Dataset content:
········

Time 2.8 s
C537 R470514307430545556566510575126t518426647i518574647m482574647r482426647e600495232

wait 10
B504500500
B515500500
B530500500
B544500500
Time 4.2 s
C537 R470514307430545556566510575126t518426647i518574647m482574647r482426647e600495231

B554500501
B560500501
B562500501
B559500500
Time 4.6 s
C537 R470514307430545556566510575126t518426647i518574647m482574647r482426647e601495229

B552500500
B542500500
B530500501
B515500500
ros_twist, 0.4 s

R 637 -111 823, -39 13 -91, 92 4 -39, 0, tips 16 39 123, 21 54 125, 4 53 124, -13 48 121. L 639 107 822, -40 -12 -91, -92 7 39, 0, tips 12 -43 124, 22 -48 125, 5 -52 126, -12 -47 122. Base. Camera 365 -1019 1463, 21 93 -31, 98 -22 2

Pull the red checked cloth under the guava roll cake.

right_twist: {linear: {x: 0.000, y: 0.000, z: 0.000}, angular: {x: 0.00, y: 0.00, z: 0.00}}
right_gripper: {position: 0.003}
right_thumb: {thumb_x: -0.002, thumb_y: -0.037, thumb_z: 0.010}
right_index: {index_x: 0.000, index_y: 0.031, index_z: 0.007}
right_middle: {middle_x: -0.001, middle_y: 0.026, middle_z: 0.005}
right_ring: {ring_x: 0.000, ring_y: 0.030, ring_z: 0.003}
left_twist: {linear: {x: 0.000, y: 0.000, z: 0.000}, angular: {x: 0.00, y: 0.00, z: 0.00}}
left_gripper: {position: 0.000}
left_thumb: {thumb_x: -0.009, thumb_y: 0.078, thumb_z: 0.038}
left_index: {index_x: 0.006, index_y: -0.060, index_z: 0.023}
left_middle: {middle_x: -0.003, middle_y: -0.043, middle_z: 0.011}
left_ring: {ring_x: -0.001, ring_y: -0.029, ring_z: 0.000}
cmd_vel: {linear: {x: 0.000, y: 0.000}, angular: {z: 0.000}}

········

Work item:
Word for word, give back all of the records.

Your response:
Time 2.8 s
C537 R470514307430545556566510575126t518426647i518574647m482574647r482426647e600495232

wait 10
B504500500
B515500500
B530500500
B544500500
Time 4.2 s
C537 R470514307430545556566510575126t518426647i518574647m482574647r482426647e600495231

B554500501
B560500501
B562500501
B559500500
Time 4.6 s
C537 R470514307430545556566510575126t518426647i518574647m482574647r482426647e601495229

B552500500
B542500500
B530500501
B515500500
ros_twist, 0.4 s

R 637 -111 823, -39 13 -91, 92 4 -39, 0, tips 16 39 123, 21 54 125, 4 53 124, -13 48 121. L 639 107 822, -40 -12 -91, -92 7 39, 0, tips 12 -43 124, 22 -48 125, 5 -52 126, -12 -47 122. Base. Camera 365 -1019 1463, 21 93 -31, 98 -22 2

Pull the red checked cloth under the guava roll cake.

right_twist: {linear: {x: 0.000, y: 0.000, z: 0.000}, angular: {x: 0.00, y: 0.00, z: 0.00}}
right_gripper: {position: 0.003}
right_thumb: {thumb_x: -0.002, thumb_y: -0.037, thumb_z: 0.010}
right_index: {index_x: 0.000, index_y: 0.031, index_z: 0.007}
right_middle: {middle_x: -0.001, middle_y: 0.026, middle_z: 0.005}
right_ring: {ring_x: 0.000, ring_y: 0.030, ring_z: 0.003}
left_twist: {linear: {x: 0.000, y: 0.000, z: 0.000}, angular: {x: 0.00, y: 0.00, z: 0.00}}
left_gripper: {position: 0.000}
left_thumb: {thumb_x: -0.009, thumb_y: 0.078, thumb_z: 0.038}
left_index: {index_x: 0.006, index_y: -0.060, index_z: 0.023}
left_middle: {middle_x: -0.003, middle_y: -0.043, middle_z: 0.011}
left_ring: {ring_x: -0.001, ring_y: -0.029, ring_z: 0.000}
cmd_vel: {linear: {x: 0.000, y: 0.000}, angular: {z: 0.000}}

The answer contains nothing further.